Tornato tra i suoi e rivestiti i panni dello stratega, il Colonnello illustra pacatamente alla truppa il perche’ della partita aggiuntuiva con frasi del tipo: "dicono che siamo in finale perche’ abbiamo barato", "che loro meriterebbero la finale se fosse un torneo serio", e piu’ ancora, "ridono di Riccardo perche’ sembra Barbapapa’" e "sostengono che il Pelcio ce l’ha piccolo". La squadra risponde e comincia a schiumare rabbia. Segue l’ordine di ritirarsi non oltre le 23 al party della sera senza toccare alcol. Ritrovo la mattina alle 9 in pisicna.

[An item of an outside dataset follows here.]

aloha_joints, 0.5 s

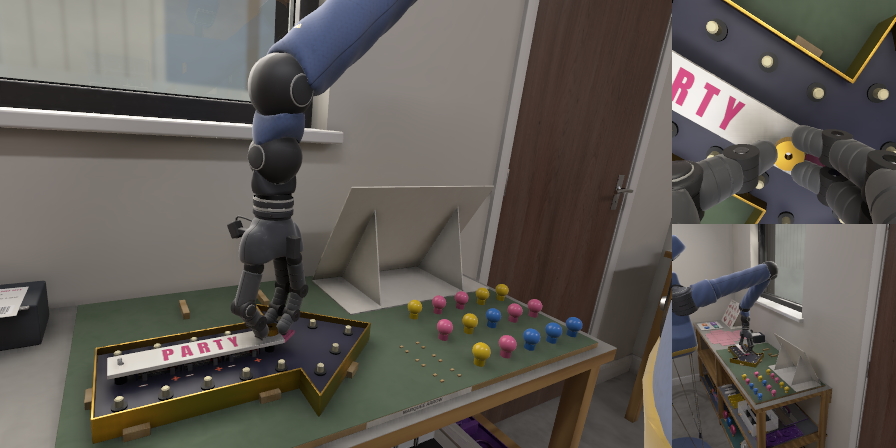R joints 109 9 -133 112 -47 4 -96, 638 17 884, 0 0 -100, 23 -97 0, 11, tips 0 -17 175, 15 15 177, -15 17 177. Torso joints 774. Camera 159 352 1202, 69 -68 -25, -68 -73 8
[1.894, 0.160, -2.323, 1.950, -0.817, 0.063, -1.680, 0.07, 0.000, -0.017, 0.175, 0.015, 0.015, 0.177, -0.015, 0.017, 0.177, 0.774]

Nella mezz’ora precedente la partita l’adrenalina cresce. I giocatori sono carichi a dovere e ci si continua a punzecchiare per tenere alta la tensione. Suona il gong d’inizio e Giacomone, per una volta proprio lui, esplode tutta la sua rabbia e potenza agonistica con una fuga impressionante che ci porta in vantaggio dopo meno di un minuto. Pubblico in delirio, squadra italiana riunita sotto il bordo inglese a urlare frasi denigratorie agli attoniti inglesi accompagnate da gestaggi irripetibili. Ebbra di gioia la squadra italiana richiede time out per continuare a dileggiare gli avversari per un altro minuto e vivere piu’ intensamente questo bell’episodio di vita sportiva. A malincuore riprendiamo la partita adottando il collaudato schema 0-6 che gia’ tanti successi ci aveva dato in passato: nessuno oltre la linea dei 6 metri e 6 giocatori a ruotare sulla linea di porta per salvare il risultato. Gli inglesi non riescono a leggere il nostro gioco e non concludono, tanto che a fine partita chiederanno quale tattica avessimo adottato: lo schema W, estemporanea improvvisazione del Colonnello che non vuole ammettere di avere una squadra che da’ il meglio solo se assetata di sangue, diventa leggenda. E la squadra italiana va in finale.